Matrix Kloosterman Sums, Random Matrix Statistics, and Cryptography
- URL: http://arxiv.org/abs/2601.01603v1
- Date: Sun, 04 Jan 2026 17:04:52 GMT
- Title: Matrix Kloosterman Sums, Random Matrix Statistics, and Cryptography
- Authors: Tianshuo Yang,
- Abstract summary: This paper presents a comprehensive study of matrix Kloosterman sums.<n>It includes their computational aspects, distributional behavior, and applications in cryptographic analysis.

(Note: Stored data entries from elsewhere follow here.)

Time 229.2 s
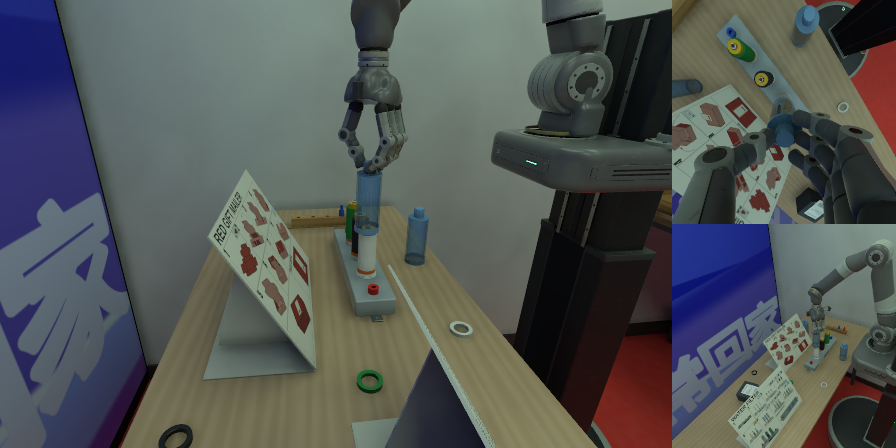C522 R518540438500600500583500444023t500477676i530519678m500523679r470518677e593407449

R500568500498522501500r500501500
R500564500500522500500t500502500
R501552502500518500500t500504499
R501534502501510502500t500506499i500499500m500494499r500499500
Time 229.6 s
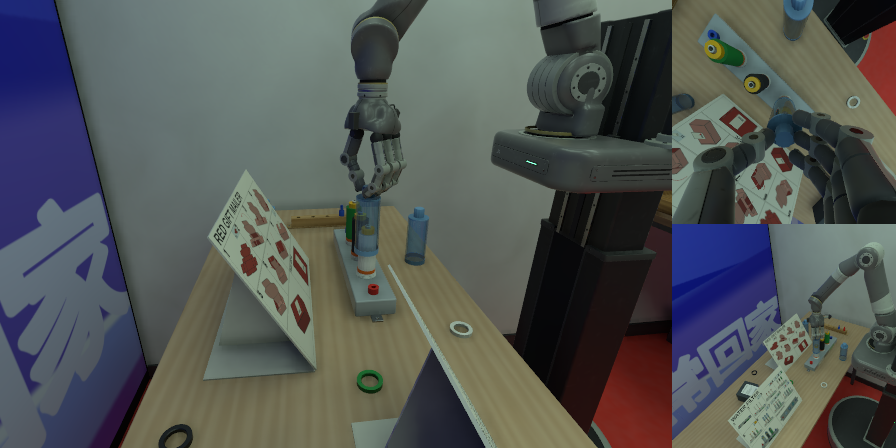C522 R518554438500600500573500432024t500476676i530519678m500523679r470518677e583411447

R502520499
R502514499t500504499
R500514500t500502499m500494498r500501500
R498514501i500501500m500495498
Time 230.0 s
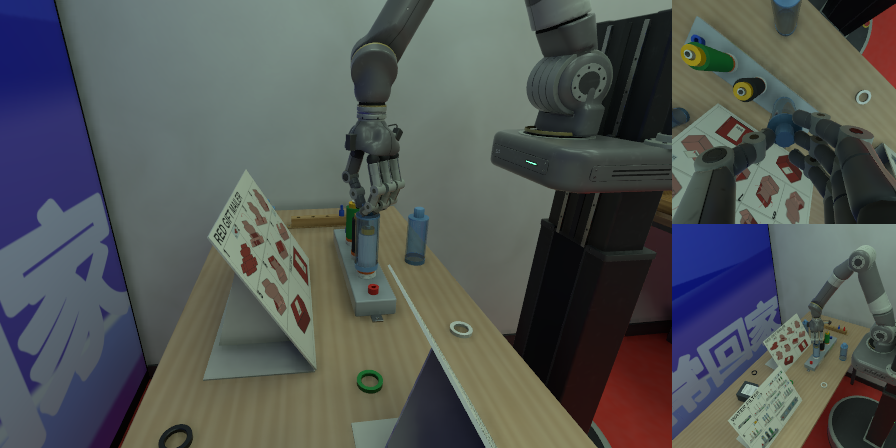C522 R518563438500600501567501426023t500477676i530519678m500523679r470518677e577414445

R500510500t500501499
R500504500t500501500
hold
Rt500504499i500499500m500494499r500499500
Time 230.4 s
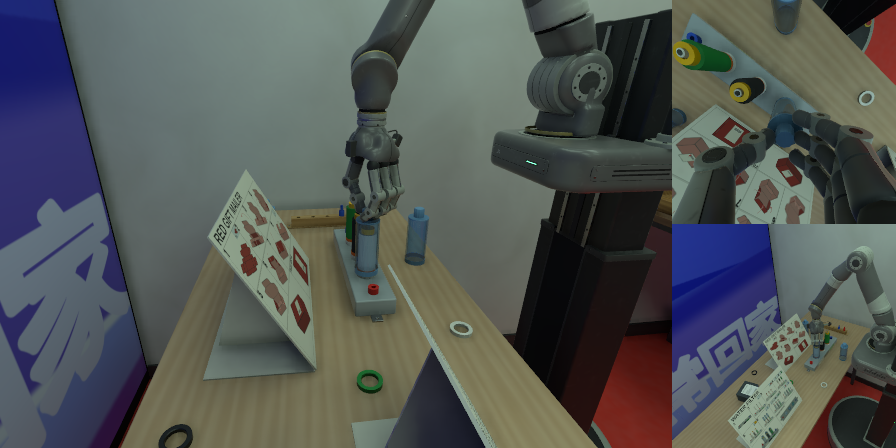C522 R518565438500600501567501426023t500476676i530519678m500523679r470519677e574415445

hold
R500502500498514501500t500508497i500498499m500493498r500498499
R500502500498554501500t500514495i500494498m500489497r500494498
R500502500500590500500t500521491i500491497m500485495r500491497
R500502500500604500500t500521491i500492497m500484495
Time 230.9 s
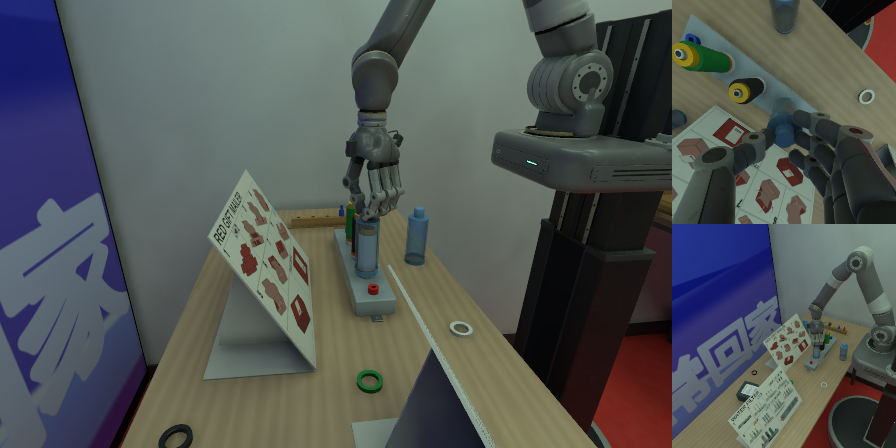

- Score: 1.7250279414563907
- License: http://creativecommons.org/licenses/by/4.0/
- Abstract: This paper presents a comprehensive study of matrix Kloosterman sums, including their computational aspects, distributional behavior, and applications in cryptographic analysis. Building on the work of [Zelingher, 2023], we develop algorithms for evaluating these sums via Green's polynomials and establish a general framework for analyzing their statistical distributions. We further investigate the associated $L$-functions and clarify their relationships with symmetric functions and random matrix theory. We show that, analogous to the eigenvalue statistics of random matrices in compact Lie groups such as $SU(n)$ and $Sp(2n)$, the normalized values of matrix Kloosterman sums exhibit Sato-Tate equidistribution. Finally, we apply this framework to distinguish truly random sequences from those exhibiting subtle algebraic biases, and we propose a novel spectral test for cryptographic security based on the distributional signatures of matrix Kloosterman sums.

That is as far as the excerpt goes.